Lá, explica, “a contaminação ficou circunscrita a um trecho do mar. Aqui envolveu todo um rio, que é mais do que um rio”. “Zerou o oxigênio no rio. Morreu toda a vida!”, diz, lembrando o povo Krenak que tem o Rio Doce como seu Deus e lamentou, há três anos, a morte de seu Watu.
“Matando mosquito com bala de canhão”
A síndrome congênita do Zika vírus foi confirmada em 39 crianças no Espírito Santo, havendo ainda 232 suspeitos, no período entre 2015 e 2017. Elas ficaram quatro meses no noticiário, durante o verão 2015/2016, e depois, diz o professor, não se falou mais no assunto. Mas essas crianças e mães continuam existindo, sofrendo, resistindo, sozinhas. “São pessoas que estão precisando de reparos do Estado brasileiro e não estão tendo”, reclama.
A forma de controlar o avanço da doença, com “batalhões de caça-mosquito”, não funciona, critica Sergio Brito. “São 40 anos combatendo dessa forma, é ineficiente”. O que precisa ser feito é investimento consistente em saneamento, para verdadeiramente “controlar vetores que se dão na base da vida comunitária das pessoas”, explica.
O Brasil, no entanto, tem delegado investimentos parcos ao setor e, mesmo o volume de recursos previstos a cada orçamento anual, não é cumprido na totalidade. “Sem esse investimento, vamos continuar desperdiçando dinheiro com inseticida, com fumacê, que além de ineficiente, desequilibra a biodiversidade”, descreve, citando vários insetos que morrem nas cidades, como abelhas, borboletas, besouros. “Usar o fumacê para combate o Aedes aegypti é querer matar um mosquito com bala de canhão”, metaforiza.
De fato, o Aedes aegypti já tinha sido controlado por Osvaldo Cruz no início do século XX. Ficamos 60 anos sem problemas com ele, até que ele reapareceu na década de 1980. “Infelizmente os profissionais de comunicação pública ficaram aprisionadas ao combate ao mosquito, quando deveriam estar atentos à falta de saneamento e à derrubada de florestas, que os faz invadirem as cidades”, consigna.
Faltam estudos
A relação entre um possível aumento da infestação do Aedes aegypti em decorrência da tragédia-crime da Samarco/Vale-BHP, apesar de ter sido levantado por alguns profissionais de saúde & meio ambiente, inclusive da própria Fiocruz, não foi ainda devidamente estudada.
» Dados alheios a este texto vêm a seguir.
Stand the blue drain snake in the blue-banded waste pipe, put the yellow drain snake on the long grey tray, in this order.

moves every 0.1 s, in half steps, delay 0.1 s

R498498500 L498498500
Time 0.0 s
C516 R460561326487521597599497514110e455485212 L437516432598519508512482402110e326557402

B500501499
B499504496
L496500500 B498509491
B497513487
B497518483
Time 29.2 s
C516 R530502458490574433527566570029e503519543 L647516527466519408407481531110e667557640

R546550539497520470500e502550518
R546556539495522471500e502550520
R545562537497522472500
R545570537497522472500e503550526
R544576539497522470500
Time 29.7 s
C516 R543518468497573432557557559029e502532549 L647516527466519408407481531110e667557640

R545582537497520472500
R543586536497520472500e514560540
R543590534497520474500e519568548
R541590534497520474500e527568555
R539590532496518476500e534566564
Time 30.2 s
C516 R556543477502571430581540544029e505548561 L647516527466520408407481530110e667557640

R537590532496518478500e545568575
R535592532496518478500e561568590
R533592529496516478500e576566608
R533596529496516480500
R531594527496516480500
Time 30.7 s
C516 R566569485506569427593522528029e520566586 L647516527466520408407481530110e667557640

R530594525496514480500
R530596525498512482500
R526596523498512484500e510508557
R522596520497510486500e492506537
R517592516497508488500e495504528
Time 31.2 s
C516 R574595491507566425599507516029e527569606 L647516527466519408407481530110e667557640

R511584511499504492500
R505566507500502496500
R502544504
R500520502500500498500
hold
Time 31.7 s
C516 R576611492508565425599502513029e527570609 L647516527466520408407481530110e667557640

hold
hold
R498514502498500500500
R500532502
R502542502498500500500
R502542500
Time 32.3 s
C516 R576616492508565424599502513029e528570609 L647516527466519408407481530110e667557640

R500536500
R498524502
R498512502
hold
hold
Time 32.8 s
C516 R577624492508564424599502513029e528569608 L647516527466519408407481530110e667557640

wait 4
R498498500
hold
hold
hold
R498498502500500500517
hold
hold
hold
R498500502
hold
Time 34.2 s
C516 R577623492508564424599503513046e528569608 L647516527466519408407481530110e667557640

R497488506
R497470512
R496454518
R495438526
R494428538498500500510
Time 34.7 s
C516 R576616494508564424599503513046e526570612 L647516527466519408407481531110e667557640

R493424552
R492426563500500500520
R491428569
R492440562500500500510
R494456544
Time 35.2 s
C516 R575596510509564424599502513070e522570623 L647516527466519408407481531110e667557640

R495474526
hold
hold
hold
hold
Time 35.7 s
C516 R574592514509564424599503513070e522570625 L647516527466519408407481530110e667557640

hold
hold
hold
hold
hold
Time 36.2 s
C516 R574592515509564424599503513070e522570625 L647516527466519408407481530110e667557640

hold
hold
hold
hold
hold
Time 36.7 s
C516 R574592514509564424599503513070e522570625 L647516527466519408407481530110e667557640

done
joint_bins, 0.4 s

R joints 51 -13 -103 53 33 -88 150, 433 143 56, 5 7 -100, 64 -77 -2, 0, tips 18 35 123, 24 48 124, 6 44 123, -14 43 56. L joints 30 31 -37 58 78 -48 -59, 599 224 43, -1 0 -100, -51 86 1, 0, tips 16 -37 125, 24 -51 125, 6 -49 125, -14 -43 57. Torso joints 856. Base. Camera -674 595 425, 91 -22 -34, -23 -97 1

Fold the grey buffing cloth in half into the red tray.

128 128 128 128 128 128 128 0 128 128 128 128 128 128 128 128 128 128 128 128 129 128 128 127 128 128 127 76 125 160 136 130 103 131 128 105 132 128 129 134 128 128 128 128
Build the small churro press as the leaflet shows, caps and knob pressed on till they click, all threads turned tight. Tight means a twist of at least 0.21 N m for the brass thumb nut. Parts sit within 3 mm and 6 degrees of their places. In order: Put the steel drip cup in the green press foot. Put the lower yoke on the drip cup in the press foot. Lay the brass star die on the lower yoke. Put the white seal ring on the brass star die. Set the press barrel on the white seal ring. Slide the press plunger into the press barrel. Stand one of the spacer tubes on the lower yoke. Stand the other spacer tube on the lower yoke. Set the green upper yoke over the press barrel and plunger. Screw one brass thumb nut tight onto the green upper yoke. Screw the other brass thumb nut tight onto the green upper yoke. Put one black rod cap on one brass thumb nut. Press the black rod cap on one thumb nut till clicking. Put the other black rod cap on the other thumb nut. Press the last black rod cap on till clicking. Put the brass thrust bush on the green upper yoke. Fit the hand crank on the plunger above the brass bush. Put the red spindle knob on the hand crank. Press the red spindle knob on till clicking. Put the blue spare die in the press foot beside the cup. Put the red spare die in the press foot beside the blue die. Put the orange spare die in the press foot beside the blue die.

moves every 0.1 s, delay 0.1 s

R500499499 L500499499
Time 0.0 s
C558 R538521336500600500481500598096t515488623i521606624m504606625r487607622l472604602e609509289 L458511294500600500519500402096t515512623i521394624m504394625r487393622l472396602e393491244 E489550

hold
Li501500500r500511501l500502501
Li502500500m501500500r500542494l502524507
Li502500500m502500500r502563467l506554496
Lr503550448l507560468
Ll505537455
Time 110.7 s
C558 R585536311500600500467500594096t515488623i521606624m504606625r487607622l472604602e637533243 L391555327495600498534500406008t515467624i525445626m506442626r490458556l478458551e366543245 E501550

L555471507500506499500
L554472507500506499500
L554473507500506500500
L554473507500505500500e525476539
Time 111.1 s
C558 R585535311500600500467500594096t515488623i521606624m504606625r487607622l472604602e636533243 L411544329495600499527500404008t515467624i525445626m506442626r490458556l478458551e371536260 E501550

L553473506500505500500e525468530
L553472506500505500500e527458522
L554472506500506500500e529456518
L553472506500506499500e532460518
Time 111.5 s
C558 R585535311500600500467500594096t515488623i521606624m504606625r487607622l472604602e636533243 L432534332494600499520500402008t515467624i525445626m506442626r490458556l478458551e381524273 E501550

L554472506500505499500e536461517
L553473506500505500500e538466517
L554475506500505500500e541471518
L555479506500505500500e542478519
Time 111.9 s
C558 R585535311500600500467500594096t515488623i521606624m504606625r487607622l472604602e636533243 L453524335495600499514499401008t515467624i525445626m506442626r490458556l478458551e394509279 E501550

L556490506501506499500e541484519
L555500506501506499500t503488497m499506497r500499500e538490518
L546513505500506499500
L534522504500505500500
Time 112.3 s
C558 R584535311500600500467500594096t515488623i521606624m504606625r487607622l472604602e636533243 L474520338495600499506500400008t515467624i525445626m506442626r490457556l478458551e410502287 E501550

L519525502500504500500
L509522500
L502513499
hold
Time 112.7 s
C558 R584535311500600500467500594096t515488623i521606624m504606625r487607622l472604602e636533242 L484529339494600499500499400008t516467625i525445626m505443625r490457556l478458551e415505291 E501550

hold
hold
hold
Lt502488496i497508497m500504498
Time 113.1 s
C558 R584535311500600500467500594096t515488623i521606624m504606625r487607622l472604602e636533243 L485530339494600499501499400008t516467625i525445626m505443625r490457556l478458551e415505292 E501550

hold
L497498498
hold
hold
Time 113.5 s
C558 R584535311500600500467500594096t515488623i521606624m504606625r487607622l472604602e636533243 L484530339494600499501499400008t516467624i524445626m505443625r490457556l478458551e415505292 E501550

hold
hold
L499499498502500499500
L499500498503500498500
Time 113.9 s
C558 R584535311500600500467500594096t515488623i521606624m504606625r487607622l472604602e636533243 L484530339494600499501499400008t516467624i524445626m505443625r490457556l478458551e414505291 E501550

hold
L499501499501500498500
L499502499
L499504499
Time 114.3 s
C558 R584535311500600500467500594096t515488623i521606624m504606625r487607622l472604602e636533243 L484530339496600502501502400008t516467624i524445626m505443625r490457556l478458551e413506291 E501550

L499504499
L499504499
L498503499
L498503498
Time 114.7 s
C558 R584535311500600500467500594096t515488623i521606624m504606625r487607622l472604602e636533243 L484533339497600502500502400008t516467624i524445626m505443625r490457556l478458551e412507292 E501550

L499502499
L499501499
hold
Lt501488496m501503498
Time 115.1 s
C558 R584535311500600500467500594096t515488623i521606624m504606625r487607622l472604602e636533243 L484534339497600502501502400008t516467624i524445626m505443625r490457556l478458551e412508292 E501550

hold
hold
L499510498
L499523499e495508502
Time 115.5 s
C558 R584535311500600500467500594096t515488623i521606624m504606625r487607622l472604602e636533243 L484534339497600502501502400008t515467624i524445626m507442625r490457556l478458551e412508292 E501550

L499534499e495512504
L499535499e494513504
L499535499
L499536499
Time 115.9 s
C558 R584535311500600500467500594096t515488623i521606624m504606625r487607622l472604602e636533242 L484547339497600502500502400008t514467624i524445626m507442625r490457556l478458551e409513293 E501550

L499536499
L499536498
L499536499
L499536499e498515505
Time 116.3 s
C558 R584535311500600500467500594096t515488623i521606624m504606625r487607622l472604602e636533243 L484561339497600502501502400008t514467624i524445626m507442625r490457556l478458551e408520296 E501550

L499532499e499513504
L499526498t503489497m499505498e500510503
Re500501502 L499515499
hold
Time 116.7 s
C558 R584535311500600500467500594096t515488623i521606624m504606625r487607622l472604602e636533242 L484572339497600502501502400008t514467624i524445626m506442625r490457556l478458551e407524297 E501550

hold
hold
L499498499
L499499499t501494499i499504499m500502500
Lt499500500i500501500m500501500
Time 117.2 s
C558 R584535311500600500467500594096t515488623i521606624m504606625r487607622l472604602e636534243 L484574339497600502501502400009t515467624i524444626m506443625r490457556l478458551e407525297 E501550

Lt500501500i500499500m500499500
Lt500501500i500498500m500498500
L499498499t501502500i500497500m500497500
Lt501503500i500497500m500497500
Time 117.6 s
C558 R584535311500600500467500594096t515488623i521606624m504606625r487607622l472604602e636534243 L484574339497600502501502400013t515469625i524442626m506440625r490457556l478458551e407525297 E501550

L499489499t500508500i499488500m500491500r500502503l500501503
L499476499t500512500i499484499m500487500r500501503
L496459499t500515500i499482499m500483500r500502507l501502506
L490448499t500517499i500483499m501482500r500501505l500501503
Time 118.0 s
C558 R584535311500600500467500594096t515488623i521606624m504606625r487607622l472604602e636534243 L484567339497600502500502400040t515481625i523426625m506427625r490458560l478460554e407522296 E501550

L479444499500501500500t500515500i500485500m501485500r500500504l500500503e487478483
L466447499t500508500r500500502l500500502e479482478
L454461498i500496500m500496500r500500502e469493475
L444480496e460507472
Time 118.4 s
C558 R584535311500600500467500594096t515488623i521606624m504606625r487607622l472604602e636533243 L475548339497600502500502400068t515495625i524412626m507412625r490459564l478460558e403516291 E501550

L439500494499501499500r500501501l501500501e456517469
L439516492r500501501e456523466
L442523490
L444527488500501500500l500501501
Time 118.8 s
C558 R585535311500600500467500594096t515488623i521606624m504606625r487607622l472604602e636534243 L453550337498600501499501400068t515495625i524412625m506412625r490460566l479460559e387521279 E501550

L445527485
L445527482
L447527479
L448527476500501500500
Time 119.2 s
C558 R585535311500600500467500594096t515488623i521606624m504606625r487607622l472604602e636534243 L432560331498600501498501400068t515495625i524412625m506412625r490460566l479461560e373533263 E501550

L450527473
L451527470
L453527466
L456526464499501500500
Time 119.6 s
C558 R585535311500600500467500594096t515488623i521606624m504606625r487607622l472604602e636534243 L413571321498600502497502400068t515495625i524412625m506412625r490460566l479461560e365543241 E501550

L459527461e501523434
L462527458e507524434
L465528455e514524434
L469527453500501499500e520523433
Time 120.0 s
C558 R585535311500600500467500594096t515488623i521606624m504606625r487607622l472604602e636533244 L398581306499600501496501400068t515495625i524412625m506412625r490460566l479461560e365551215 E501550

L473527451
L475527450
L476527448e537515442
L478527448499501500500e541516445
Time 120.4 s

A Fundação Renova investiu fortemente em ações para minar iniciativas nesse sentido e a hipótese continua em aberto.
“É um fato tão inédito e tão avassalador, que ainda é muito difícil estabelecer verdades nesse momento. Sabe-se que o desequilíbrio é radical, agora daí a saber se há mesmo relação com o mosquito ou não, só com pesquisas de longo prazo”, reconhece.
O II Secacs não tratou desse aspecto ambiental e epidemiológico das tragédias, mas sim se propôs a evidenciar o sofrimento de suas vítimas diretas, que perdura, passados três anos, apesar do silêncio da mídia e devido, substancialmente, à inação do Estado e das empresas criminosas.
O licenciamento ambiental da nova barragem, a Cava Alegria Sul, em Mariana, para a Renova, objetiva não só construir mais uma estrutura para armazenar rejeitos, mas também apagar a memória do crime.
Humanidade
Em ambas as tragédias, ressalta o pesquisador, há atingidos direta e indiretamente. No caso do zika, há dezenas de mães e crianças que passaram a viver em função da doença, num total abandono do Estado. “Isso me afeta! Sou humano!”, agasta-se.
No caso da Samarco/Vale-BHP, há comunidades inteiras sofrendo com falta de trabalho e renda, com doenças como depressão, suicídio, problemas de pele, com a perda de sua identidade cultural, de seu lazer. E há quem seja atingido pela contaminação da água do rio e do mar, e com os pescados. “Se você não se sente atingido, tem que rever seu conceito de humanidade, não é possível! Nós somos todos atingidos!”, brada.